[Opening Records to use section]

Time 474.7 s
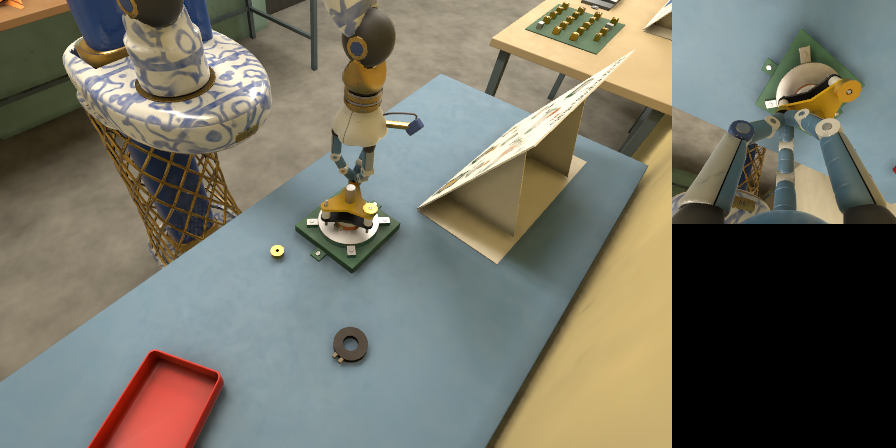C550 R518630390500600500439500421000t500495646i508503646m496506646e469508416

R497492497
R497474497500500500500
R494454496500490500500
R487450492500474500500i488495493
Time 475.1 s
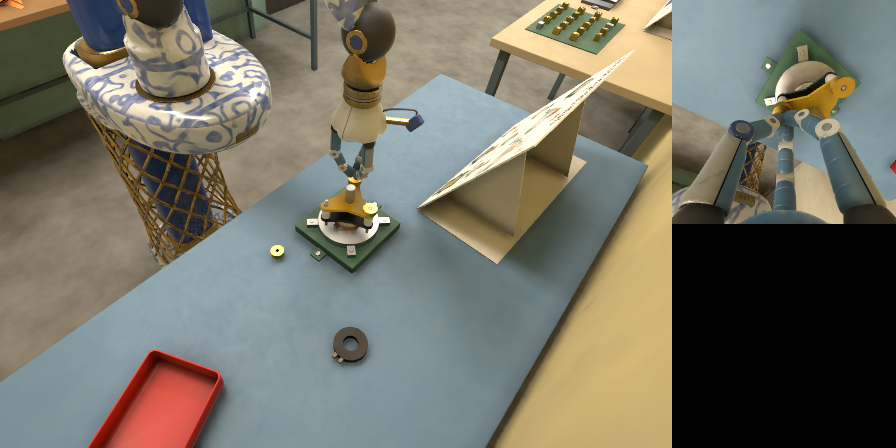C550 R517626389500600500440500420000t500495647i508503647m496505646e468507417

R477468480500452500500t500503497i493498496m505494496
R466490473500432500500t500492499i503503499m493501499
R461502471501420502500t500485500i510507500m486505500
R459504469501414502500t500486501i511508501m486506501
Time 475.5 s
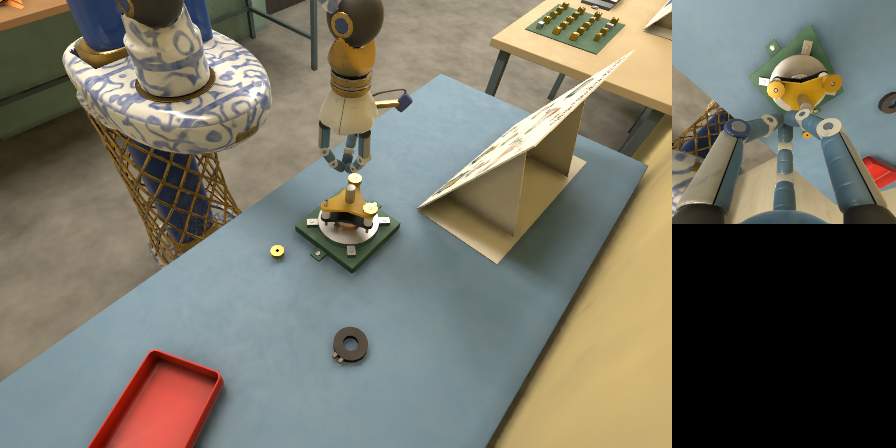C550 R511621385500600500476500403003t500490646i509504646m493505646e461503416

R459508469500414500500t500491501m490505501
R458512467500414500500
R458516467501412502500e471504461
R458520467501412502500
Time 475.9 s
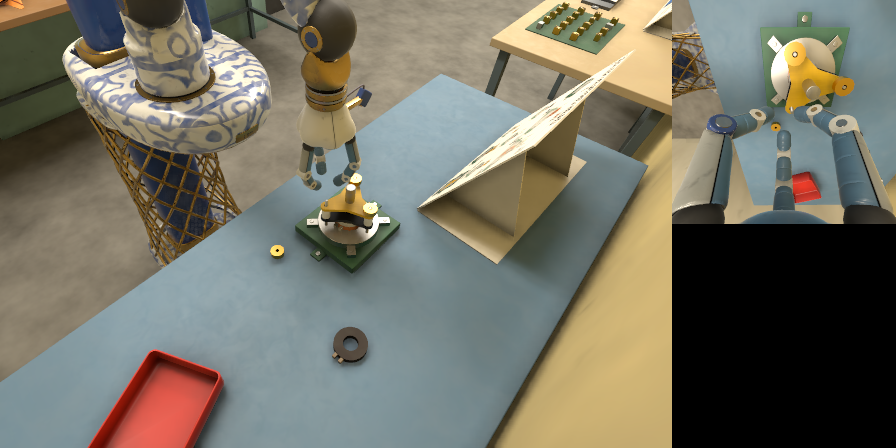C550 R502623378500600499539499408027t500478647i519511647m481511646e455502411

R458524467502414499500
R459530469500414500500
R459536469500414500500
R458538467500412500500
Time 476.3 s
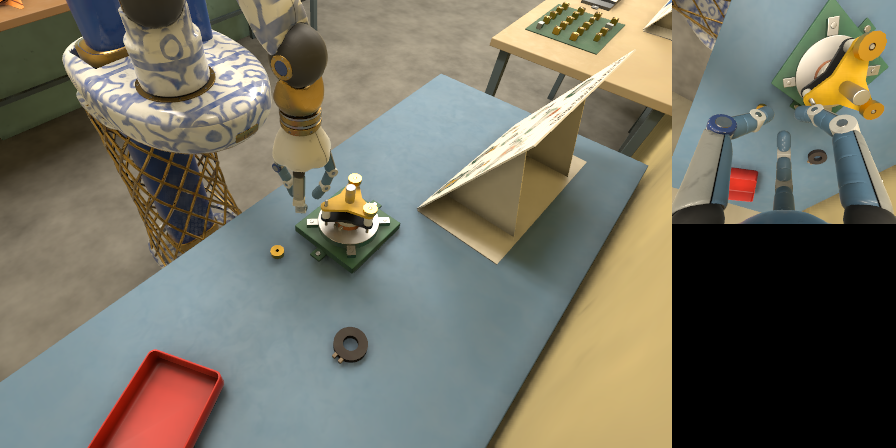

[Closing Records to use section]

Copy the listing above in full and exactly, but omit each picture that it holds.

Time 474.7 s
C550 R518630390500600500439500421000t500495646i508503646m496506646e469508416

R497492497
R497474497500500500500
R494454496500490500500
R487450492500474500500i488495493
Time 475.1 s
C550 R517626389500600500440500420000t500495647i508503647m496505646e468507417

R477468480500452500500t500503497i493498496m505494496
R466490473500432500500t500492499i503503499m493501499
R461502471501420502500t500485500i510507500m486505500
R459504469501414502500t500486501i511508501m486506501
Time 475.5 s
C550 R511621385500600500476500403003t500490646i509504646m493505646e461503416

R459508469500414500500t500491501m490505501
R458512467500414500500
R458516467501412502500e471504461
R458520467501412502500
Time 475.9 s
C550 R502623378500600499539499408027t500478647i519511647m481511646e455502411

R458524467502414499500
R459530469500414500500
R459536469500414500500
R458538467500412500500
Time 476.3 s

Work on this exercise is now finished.